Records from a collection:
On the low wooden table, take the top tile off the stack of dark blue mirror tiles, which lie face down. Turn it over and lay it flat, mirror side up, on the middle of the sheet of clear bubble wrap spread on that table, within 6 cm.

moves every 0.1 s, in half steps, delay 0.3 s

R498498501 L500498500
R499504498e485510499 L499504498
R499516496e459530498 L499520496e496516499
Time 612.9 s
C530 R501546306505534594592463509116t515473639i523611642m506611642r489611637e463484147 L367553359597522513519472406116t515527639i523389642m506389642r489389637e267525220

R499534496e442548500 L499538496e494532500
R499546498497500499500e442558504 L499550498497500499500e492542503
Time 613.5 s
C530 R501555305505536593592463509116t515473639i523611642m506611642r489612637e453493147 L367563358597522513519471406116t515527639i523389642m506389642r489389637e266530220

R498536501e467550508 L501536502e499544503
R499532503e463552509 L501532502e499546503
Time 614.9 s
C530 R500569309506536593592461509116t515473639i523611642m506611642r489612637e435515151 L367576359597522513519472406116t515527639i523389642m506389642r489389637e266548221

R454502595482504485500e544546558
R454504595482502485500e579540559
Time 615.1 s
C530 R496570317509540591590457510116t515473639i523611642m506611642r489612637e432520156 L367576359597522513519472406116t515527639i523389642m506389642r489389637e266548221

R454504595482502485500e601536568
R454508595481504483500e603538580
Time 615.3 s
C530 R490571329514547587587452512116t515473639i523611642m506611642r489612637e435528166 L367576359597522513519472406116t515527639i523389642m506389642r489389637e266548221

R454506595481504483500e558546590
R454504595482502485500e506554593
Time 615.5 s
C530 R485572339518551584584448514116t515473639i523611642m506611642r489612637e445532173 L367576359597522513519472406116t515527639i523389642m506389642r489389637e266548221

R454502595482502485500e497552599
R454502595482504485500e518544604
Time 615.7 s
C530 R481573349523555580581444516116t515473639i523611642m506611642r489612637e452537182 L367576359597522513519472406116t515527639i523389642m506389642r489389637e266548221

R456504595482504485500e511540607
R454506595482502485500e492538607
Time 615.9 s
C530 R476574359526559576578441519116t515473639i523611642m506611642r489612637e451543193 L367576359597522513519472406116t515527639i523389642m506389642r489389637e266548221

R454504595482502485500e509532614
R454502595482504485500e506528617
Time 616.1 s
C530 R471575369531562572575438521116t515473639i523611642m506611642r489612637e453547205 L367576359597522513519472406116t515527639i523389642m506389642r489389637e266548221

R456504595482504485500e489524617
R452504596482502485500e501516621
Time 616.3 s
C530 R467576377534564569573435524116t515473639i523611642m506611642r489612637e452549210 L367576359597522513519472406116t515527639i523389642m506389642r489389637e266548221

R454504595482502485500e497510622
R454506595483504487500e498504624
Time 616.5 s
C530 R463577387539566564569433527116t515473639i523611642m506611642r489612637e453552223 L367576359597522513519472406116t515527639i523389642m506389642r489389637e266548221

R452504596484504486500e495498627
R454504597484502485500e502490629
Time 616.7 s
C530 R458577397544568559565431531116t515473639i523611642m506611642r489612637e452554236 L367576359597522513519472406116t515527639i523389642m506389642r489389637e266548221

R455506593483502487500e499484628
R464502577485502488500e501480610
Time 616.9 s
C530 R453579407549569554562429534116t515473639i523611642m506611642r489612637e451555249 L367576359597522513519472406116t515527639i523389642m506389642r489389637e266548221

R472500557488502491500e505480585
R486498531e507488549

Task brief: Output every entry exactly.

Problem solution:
On the low wooden table, take the top tile off the stack of dark blue mirror tiles, which lie face down. Turn it over and lay it flat, mirror side up, on the middle of the sheet of clear bubble wrap spread on that table, within 6 cm.

moves every 0.1 s, in half steps, delay 0.3 s

R498498501 L500498500
R499504498e485510499 L499504498
R499516496e459530498 L499520496e496516499
Time 612.9 s
C530 R501546306505534594592463509116t515473639i523611642m506611642r489611637e463484147 L367553359597522513519472406116t515527639i523389642m506389642r489389637e267525220

R499534496e442548500 L499538496e494532500
R499546498497500499500e442558504 L499550498497500499500e492542503
Time 613.5 s
C530 R501555305505536593592463509116t515473639i523611642m506611642r489612637e453493147 L367563358597522513519471406116t515527639i523389642m506389642r489389637e266530220

R498536501e467550508 L501536502e499544503
R499532503e463552509 L501532502e499546503
Time 614.9 s
C530 R500569309506536593592461509116t515473639i523611642m506611642r489612637e435515151 L367576359597522513519472406116t515527639i523389642m506389642r489389637e266548221

R454502595482504485500e544546558
R454504595482502485500e579540559
Time 615.1 s
C530 R496570317509540591590457510116t515473639i523611642m506611642r489612637e432520156 L367576359597522513519472406116t515527639i523389642m506389642r489389637e266548221

R454504595482502485500e601536568
R454508595481504483500e603538580
Time 615.3 s
C530 R490571329514547587587452512116t515473639i523611642m506611642r489612637e435528166 L367576359597522513519472406116t515527639i523389642m506389642r489389637e266548221

R454506595481504483500e558546590
R454504595482502485500e506554593
Time 615.5 s
C530 R485572339518551584584448514116t515473639i523611642m506611642r489612637e445532173 L367576359597522513519472406116t515527639i523389642m506389642r489389637e266548221

R454502595482502485500e497552599
R454502595482504485500e518544604
Time 615.7 s
C530 R481573349523555580581444516116t515473639i523611642m506611642r489612637e452537182 L367576359597522513519472406116t515527639i523389642m506389642r489389637e266548221

R456504595482504485500e511540607
R454506595482502485500e492538607
Time 615.9 s
C530 R476574359526559576578441519116t515473639i523611642m506611642r489612637e451543193 L367576359597522513519472406116t515527639i523389642m506389642r489389637e266548221

R454504595482502485500e509532614
R454502595482504485500e506528617
Time 616.1 s
C530 R471575369531562572575438521116t515473639i523611642m506611642r489612637e453547205 L367576359597522513519472406116t515527639i523389642m506389642r489389637e266548221

R456504595482504485500e489524617
R452504596482502485500e501516621
Time 616.3 s
C530 R467576377534564569573435524116t515473639i523611642m506611642r489612637e452549210 L367576359597522513519472406116t515527639i523389642m506389642r489389637e266548221

R454504595482502485500e497510622
R454506595483504487500e498504624
Time 616.5 s
C530 R463577387539566564569433527116t515473639i523611642m506611642r489612637e453552223 L367576359597522513519472406116t515527639i523389642m506389642r489389637e266548221

R452504596484504486500e495498627
R454504597484502485500e502490629
Time 616.7 s
C530 R458577397544568559565431531116t515473639i523611642m506611642r489612637e452554236 L367576359597522513519472406116t515527639i523389642m506389642r489389637e266548221

R455506593483502487500e499484628
R464502577485502488500e501480610
Time 616.9 s
C530 R453579407549569554562429534116t515473639i523611642m506611642r489612637e451555249 L367576359597522513519472406116t515527639i523389642m506389642r489389637e266548221

R472500557488502491500e505480585
R486498531e507488549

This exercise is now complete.